I understand that there is this newfangled thing called HDR for TVs now. I guess it's just a specification regarding contrast/dynamic range of television sets. I also read that it's a widened color range sent through HDMI (greater than 8 bit color channels??) So all these new TVs have to simply have the capabilities to display the colors, and get the colors to the screen, right?

Now I always thought that this was the benefit of the old Plasma displays, which I have. I guess what I'm asking is, what's different and where do the old plasmas fit? So the Plasma displays themselves have a pretty wide dynamic range and contrast, but can that extra data get to the panel? I have a hard time finding that info. Let's assume though, that somehow this extended color range, or at least part of it, can get to the panel. What's the downside if the display doesn't fully support it? Will it simply not display it all?

I ask this simply because the PS4 just got that HDR update, and the checkbox was there to click. So now my PS4 is on automatic.

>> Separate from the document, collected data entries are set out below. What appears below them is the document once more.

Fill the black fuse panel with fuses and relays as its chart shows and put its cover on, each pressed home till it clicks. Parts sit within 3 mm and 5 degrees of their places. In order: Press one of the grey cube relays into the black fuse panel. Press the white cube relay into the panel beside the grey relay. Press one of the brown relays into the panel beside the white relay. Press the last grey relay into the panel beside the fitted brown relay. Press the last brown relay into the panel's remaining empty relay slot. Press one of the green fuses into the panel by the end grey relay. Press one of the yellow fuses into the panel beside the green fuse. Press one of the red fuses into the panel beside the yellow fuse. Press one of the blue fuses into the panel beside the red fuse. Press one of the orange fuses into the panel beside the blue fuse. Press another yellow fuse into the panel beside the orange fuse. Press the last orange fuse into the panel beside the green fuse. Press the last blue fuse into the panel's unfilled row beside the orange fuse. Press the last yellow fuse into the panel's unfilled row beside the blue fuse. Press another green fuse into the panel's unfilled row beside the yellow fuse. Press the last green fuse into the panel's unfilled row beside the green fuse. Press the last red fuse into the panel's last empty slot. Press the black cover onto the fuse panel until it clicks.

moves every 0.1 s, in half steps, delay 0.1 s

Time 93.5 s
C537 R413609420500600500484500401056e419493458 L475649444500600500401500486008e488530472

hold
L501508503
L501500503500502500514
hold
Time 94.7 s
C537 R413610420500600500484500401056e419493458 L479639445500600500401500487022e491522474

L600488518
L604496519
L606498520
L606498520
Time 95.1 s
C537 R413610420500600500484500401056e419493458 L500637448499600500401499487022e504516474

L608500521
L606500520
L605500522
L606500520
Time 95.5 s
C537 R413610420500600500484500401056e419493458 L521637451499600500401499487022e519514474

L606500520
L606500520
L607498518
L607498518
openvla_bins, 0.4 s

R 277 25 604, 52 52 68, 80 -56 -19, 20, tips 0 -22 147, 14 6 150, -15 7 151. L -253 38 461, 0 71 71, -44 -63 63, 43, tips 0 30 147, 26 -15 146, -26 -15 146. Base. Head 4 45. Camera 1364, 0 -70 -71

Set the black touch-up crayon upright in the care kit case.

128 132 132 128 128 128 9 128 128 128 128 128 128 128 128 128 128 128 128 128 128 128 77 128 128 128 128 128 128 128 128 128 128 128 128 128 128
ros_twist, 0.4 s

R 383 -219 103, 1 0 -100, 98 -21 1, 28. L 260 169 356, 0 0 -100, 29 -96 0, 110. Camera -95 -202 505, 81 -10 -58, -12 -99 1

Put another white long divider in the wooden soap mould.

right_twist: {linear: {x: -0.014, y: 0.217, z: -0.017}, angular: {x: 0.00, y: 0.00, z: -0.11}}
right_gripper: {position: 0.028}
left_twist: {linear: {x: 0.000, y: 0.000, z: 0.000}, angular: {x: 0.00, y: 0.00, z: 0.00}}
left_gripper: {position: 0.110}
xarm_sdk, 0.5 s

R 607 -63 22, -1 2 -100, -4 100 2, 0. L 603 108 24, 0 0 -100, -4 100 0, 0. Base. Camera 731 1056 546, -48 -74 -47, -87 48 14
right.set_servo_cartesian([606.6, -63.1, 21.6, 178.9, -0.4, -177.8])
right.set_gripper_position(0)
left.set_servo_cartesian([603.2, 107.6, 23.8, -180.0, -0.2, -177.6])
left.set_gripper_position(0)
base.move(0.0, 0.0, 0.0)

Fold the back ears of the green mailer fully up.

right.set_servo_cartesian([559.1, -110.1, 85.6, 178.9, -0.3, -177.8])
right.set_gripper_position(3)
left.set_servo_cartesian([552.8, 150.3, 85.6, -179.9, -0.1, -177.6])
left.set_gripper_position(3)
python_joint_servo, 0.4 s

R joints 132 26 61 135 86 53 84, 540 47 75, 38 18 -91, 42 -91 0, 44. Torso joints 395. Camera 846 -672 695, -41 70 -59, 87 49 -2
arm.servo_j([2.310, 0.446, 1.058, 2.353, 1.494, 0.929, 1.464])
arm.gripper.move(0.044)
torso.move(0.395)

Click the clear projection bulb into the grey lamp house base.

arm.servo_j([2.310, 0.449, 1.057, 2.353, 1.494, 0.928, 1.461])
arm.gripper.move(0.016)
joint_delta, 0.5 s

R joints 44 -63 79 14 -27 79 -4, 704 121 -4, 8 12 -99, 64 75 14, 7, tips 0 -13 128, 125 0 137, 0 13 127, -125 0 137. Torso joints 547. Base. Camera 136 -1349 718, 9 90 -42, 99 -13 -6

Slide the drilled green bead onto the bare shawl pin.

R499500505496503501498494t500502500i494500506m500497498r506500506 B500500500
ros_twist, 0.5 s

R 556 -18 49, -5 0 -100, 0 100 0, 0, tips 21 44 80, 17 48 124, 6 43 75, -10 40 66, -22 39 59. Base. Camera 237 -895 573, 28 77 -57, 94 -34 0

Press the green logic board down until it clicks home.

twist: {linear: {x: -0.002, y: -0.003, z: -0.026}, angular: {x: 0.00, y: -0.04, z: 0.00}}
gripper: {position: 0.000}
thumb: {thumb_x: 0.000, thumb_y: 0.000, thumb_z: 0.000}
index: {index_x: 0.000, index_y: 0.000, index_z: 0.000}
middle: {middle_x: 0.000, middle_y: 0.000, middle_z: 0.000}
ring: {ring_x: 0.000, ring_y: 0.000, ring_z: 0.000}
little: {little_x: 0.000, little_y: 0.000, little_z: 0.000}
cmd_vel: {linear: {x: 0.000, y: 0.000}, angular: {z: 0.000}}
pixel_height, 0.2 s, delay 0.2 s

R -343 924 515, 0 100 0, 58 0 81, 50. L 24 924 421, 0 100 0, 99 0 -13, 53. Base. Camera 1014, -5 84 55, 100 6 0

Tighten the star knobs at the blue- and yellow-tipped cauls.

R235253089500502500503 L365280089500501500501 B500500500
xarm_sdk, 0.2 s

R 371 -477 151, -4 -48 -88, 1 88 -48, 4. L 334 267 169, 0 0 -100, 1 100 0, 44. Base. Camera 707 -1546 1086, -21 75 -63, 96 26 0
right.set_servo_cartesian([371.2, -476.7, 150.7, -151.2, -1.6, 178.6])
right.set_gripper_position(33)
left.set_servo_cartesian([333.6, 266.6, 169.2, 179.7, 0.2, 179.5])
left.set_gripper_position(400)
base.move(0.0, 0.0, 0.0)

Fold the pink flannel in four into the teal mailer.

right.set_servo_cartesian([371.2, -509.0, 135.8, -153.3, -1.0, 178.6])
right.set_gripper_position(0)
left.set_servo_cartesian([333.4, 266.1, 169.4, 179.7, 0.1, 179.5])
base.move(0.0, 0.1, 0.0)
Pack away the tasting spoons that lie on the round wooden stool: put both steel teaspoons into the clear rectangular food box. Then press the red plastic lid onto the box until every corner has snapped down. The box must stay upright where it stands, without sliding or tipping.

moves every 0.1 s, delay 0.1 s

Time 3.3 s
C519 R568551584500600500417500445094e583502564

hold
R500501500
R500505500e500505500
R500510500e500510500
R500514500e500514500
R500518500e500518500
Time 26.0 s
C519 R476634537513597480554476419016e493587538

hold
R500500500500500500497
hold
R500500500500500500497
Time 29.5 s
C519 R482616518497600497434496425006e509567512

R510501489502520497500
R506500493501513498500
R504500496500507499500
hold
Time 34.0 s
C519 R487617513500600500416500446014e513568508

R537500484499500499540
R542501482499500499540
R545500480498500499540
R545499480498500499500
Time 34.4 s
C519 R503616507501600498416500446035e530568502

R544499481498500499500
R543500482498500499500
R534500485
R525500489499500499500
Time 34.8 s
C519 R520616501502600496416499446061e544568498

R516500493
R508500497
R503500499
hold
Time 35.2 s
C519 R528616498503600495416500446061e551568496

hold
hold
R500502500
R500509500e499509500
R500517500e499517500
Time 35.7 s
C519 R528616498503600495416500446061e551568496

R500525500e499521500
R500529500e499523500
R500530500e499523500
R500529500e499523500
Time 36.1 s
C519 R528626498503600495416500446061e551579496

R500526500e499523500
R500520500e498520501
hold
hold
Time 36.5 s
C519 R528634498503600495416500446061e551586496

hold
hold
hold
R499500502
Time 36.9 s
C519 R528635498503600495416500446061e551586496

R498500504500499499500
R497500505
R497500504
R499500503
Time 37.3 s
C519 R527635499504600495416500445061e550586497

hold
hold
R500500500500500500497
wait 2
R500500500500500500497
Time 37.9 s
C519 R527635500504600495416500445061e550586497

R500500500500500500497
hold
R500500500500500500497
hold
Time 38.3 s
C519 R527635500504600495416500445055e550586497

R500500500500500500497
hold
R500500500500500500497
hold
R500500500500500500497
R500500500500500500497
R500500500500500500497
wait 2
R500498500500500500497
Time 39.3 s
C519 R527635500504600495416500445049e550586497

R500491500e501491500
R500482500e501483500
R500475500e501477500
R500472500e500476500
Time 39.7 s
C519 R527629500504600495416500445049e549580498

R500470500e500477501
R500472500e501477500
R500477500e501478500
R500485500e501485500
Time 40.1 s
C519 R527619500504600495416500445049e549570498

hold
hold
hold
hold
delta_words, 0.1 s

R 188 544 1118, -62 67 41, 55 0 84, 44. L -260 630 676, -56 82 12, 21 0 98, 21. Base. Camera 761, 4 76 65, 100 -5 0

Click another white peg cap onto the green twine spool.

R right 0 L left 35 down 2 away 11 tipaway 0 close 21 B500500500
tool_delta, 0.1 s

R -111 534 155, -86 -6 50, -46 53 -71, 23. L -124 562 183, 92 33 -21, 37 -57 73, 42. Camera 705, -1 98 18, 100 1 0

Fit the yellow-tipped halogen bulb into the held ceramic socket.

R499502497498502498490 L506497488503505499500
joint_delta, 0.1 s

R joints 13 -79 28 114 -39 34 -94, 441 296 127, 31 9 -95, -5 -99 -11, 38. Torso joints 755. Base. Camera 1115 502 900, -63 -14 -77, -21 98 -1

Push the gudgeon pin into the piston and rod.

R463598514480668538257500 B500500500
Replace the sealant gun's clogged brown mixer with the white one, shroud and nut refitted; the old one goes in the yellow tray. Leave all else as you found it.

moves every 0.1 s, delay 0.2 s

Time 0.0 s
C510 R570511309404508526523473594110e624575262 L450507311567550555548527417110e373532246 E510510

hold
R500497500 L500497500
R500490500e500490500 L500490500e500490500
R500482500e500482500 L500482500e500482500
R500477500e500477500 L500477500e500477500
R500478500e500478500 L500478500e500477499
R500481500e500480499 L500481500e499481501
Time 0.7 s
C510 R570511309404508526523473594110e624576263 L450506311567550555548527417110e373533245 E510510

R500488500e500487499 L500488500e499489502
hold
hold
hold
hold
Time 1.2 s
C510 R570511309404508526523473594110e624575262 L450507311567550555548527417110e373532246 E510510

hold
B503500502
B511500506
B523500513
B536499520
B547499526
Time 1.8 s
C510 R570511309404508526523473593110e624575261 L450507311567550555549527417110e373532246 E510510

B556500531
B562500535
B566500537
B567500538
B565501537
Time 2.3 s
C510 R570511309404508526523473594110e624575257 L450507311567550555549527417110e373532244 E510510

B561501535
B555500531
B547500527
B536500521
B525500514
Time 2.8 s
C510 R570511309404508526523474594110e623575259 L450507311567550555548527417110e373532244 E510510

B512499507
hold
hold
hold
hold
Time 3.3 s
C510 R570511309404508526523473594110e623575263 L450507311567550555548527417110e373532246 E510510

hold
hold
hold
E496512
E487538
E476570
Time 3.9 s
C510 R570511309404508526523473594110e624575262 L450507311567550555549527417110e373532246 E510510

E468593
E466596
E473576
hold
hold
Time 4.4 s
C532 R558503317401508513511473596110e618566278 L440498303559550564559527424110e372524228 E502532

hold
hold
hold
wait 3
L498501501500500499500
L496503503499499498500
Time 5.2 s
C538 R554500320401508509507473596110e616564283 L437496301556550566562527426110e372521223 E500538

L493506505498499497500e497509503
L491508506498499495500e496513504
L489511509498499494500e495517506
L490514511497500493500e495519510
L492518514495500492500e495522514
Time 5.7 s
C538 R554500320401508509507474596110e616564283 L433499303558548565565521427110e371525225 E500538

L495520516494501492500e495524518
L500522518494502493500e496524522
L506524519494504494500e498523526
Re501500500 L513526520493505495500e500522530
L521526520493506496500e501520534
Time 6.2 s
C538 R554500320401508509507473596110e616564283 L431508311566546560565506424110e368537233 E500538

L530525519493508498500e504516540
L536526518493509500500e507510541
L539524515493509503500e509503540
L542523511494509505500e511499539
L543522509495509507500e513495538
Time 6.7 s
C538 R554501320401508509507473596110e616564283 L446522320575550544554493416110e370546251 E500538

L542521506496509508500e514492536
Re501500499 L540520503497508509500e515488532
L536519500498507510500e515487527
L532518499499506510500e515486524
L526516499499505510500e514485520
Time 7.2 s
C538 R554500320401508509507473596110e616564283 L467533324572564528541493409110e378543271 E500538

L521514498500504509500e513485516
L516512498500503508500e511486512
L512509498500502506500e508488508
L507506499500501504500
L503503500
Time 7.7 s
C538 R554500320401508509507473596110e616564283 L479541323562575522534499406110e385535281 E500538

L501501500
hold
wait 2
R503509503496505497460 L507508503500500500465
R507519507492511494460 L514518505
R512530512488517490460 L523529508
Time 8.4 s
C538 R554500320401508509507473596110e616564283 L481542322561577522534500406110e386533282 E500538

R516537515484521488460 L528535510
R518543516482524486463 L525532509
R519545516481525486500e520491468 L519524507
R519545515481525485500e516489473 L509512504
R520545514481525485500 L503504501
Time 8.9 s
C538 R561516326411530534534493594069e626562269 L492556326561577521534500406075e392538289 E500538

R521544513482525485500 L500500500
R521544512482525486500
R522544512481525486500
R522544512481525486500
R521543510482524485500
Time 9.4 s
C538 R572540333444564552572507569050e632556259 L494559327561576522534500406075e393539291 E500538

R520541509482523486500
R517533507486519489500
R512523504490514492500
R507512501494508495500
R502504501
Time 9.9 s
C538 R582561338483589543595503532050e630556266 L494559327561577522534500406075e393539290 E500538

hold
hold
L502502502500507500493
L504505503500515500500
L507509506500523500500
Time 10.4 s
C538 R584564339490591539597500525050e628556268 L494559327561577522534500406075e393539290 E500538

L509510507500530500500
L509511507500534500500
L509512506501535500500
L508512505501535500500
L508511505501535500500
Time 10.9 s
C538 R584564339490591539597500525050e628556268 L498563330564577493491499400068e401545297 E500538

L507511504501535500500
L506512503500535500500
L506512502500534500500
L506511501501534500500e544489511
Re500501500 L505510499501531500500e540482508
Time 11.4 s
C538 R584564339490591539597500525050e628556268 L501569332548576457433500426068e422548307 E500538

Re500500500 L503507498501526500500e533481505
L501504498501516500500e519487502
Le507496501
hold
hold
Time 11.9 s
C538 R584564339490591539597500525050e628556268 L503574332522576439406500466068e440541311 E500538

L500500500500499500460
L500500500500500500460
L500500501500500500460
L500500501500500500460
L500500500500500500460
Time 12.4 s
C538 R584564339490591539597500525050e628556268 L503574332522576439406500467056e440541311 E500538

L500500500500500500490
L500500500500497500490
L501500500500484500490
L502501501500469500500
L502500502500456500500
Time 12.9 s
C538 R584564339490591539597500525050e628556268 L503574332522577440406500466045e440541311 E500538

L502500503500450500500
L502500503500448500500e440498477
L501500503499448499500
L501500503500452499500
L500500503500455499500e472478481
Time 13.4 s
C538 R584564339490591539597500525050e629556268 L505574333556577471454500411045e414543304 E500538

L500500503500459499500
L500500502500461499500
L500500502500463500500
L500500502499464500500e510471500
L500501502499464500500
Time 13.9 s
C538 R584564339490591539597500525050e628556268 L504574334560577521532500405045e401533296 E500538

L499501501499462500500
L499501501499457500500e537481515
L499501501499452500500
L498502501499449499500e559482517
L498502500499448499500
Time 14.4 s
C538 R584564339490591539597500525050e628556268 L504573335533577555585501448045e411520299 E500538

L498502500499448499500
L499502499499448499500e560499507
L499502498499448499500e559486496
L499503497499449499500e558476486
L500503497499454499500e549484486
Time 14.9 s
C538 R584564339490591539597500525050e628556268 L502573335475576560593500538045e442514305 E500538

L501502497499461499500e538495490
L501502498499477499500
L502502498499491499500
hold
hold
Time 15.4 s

Any information I find on the internet is simply "Plasma is great" and "Plasma is dead", but there is no elaboration as to whether this new data can be pumped to and displayed, at least to some degree on a Plasma screen.

Were Plasma displays limited by the content streamed to them?

Any help would be helpful.
 
It's all in the capabilities ;)

AFAIK: You need the correct HW (HDMI port and speed, panel etc.)) and processing in the set to get any effect at all. It's not all in the dynamic range per say, but also how much cd (candela/brightness) the panel is capable of (and also 10-bit coloring, BILLIONS of colors!...). So a plasma wouldn't fulfill the spec requirements for HDR because of the limited brightness they can produce.

So no, your "old" plasma wouldn't manage to get anything out of an HDR signal.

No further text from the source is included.